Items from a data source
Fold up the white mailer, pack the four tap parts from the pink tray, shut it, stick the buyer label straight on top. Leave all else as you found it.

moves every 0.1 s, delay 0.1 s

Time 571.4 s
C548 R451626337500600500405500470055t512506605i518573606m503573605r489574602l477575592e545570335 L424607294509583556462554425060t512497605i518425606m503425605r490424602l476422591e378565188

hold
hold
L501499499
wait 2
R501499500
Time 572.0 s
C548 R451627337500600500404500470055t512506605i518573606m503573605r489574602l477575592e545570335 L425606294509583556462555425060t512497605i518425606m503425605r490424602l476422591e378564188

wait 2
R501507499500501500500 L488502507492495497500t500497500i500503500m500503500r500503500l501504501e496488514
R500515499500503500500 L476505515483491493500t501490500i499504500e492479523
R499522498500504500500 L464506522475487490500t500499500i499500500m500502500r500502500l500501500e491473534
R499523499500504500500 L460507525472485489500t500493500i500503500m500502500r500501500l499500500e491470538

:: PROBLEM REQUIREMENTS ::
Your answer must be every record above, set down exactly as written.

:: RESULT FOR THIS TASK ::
Fold up the white mailer, pack the four tap parts from the pink tray, shut it, stick the buyer label straight on top. Leave all else as you found it.

moves every 0.1 s, delay 0.1 s

Time 571.4 s
C548 R451626337500600500405500470055t512506605i518573606m503573605r489574602l477575592e545570335 L424607294509583556462554425060t512497605i518425606m503425605r490424602l476422591e378565188

hold
hold
L501499499
wait 2
R501499500
Time 572.0 s
C548 R451627337500600500404500470055t512506605i518573606m503573605r489574602l477575592e545570335 L425606294509583556462555425060t512497605i518425606m503425605r490424602l476422591e378564188

wait 2
R501507499500501500500 L488502507492495497500t500497500i500503500m500503500r500503500l501504501e496488514
R500515499500503500500 L476505515483491493500t501490500i499504500e492479523
R499522498500504500500 L464506522475487490500t500499500i499500500m500502500r500502500l500501500e491473534
R499523499500504500500 L460507525472485489500t500493500i500503500m500502500r500501500l499500500e491470538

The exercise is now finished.